Até há algum tempo, o papa e o dalai-lama tinham idêntico tratamento nos meios de comunicação portugueses. Não quer isso dizer que não houvesse um ou outro jornalista que ignorasse a semelhança da função e da designação. O que acontecia é que havia pelo menos um jornalista entre esse desconhecedor e o público que evitava a divulgação da asneira. Por motivos que são conhecidos, mas não são para aqui chamados, esse filtro de cultura desapareceu, e as asneiras ganharam livre curso.
É cada vez mais frequente os meios de comunicação mencionarem Dalai Lama como se fosse o nome de uma pessoa.
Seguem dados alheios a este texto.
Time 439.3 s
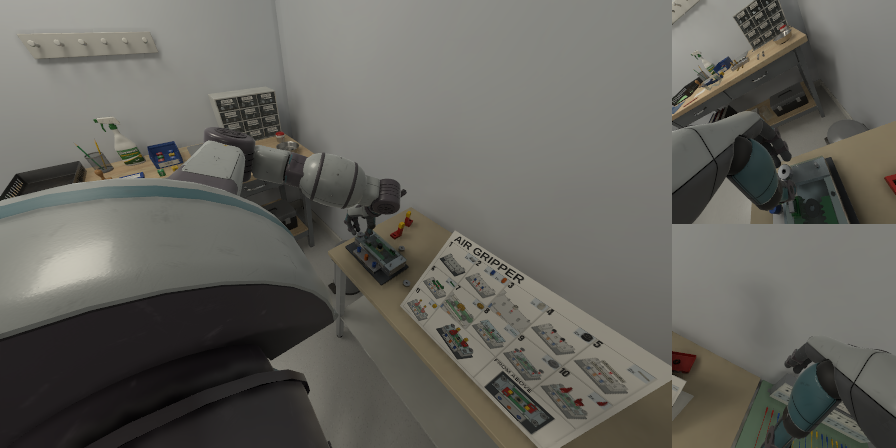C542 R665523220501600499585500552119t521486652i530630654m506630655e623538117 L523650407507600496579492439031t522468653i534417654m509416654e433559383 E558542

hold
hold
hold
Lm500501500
Escrevem (e dizem) «Dalai Lama discursou na ONU», como se dissessem «Bento XVI discursou na ONU». Porque pensam que Dalai Lama é o nome de uma pessoa. A prova disso é que o artigo definido aplicável a «o dalai-lama» e a «o papa» praticamente desapareceu nas notícias sobre o líder espiritual do Tibete.
A asneira está de tal modo implantada, que mesmo alguns dos que sabem que se trata da designação de uma função usam, inconscientemente, as palavras como se se tratasse de um nome.
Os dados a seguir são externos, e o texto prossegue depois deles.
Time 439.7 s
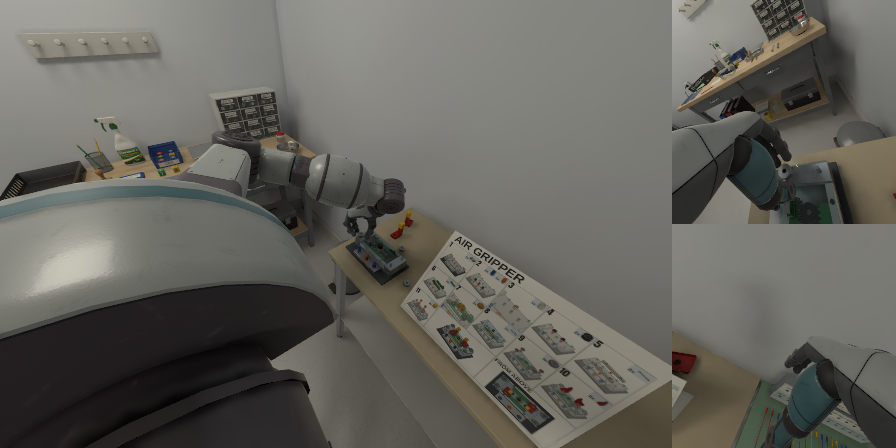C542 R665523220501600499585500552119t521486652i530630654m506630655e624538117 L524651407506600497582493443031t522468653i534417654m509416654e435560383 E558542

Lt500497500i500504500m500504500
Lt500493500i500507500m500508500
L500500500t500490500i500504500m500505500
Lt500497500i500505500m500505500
Exemplo claro desse entendimento erróneo é uma notícia do Diário de Notícias onde aparece uma lista nominal de personalidades, com a indicação das funções que desempenham ou desempenharam, entre as quais figuram as palavras «Dalai Lama» como se fossem o nome de um «líder religioso».
Ali estão «personalidades como Mikhail Gorbachev, Bill Clinton, Dalai Lama, Gwyneth Paltrow e Hillary Clinton». Substitua-se Dalai Lama por Papa e facilmente se concluirá que nenhum jornalista (quero crer) escreveria semelhante dislate. Escreveria, naturalmente, Bento XVI, por ser este o nome adoptado pelo actual papa. De igual modo, deveria estar escrito «Tenzin Gyatso (dalai-lama)», ou, em alternativa, «o dalai-lama».
Esta confusão à volta do nome e da função do dalai-lama faz-me lembrar, sempre, uma jovem jornalista da rádio que transformou, uma vez, a Baixa Saxónia na «baixa de Saxónia». Estas coisas podem fazer-nos sorrir, mas quando se interpretam como sinais de algo mais sério é possível que deixem alguns a pensar.
NE – Muitas publicações costumam, por uma questão de deferência, grafar estes cargos importantes com inicial maiúscula. É simpático, mas é discriminatório. Não se percebe por que motivo o papa há-de merecer maiúscula, quando um cardeal-patriarca, um bispo ou um pároco a ela não têm direito. A imprensa deve tratar todos da mesma maneira. Isso, sim, é respeitoso para com todos. Mas se o uso da maiúscula deferencial ainda cai no campo da liberdade de estilo, o mesmo já não se pode dizer da ausência do hífen em dalai-lama, conforme atesta qualquer dicionário.